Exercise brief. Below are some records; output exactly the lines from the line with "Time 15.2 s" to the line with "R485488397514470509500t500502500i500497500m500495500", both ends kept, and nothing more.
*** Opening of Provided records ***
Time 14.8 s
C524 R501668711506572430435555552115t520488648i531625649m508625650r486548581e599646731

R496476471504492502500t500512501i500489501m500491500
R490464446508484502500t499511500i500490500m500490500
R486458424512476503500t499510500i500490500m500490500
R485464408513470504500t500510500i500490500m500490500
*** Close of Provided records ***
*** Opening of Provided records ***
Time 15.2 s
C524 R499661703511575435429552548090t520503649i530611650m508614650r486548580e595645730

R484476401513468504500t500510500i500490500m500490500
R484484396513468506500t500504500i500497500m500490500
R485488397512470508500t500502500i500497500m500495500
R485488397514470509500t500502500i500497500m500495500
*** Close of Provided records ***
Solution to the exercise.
Time 15.2 s
C524 R499661703511575435429552548090t520503649i530611650m508614650r486548580e595645730

R484476401513468504500t500510500i500490500m500490500
R484484396513468506500t500504500i500497500m500490500
R485488397512470508500t500502500i500497500m500495500
R485488397514470509500t500502500i500497500m500495500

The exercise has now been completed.